But is it the first duty of the commander tasked with protecting the sea lanes to do damage to the commerce raider at all costs, or should he also preserve himself rather than leave the sea lanes completely unprotected?
Examples would include the decision by many WWII escort commanders to ram a U-boat, sacrificing their vessel for the sake of removing a submarine which could go on to sink many more. But this depletes the usually scarce number of escorts for the remaining convoy.
Or we can look back to the Battle of Coronel, in which Cradock's destruction and the loss of two locally important cruisers nevertheless set in motion the events which led to Spee's destruction.
The official explanation of the defeat as presented to the House of Commons by Winston Churchill stated: feeling he could not bring the enemy immediately to action as long as he kept with Canopus, he decided to attack them with his fast ships alone, in the belief that even if he himself were detroyed... he would inflict damage on them which ...would lead to their certain subsequent destruction.
The problem with Coronel is that Spee's destruction was by no means certain and even if his ammunition was depleted, had he been able to elude further pursuit, he could still have sunk more ships and attacked shore-based installations and generally been a nuisance. So unless Cradock was clairvoyant, was he justified in taking this risk?

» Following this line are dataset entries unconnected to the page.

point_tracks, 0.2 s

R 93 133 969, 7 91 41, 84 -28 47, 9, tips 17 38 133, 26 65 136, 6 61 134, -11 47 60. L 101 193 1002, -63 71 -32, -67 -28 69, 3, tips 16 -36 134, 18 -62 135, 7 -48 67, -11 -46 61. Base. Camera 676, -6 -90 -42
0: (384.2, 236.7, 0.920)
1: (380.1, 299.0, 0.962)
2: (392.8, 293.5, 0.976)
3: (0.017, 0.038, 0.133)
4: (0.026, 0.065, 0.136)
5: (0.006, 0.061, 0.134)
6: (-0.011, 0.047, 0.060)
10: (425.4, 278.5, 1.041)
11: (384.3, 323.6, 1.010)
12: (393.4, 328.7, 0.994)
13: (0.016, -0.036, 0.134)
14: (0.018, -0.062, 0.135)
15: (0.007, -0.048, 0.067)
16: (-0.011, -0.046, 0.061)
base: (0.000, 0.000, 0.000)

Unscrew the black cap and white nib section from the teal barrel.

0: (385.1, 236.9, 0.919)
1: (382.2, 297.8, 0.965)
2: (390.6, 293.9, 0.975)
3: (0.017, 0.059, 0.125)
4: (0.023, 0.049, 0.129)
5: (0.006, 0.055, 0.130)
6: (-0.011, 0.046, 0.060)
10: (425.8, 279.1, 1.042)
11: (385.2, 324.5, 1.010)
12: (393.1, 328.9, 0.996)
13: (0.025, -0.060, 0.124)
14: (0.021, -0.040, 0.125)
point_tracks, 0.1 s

You could extend this thinking to other examples. Was Jellicoe justified in declining to pursue and deliver the killing blow to the High Seas Fleet because of his fears over losing battleships to torpedo attack? The submarines of the day were not as effective as their sales brochures claimed and had he pressed this attack, for the damage or loss of a handful of units he might have ended the war - but he didn't know that.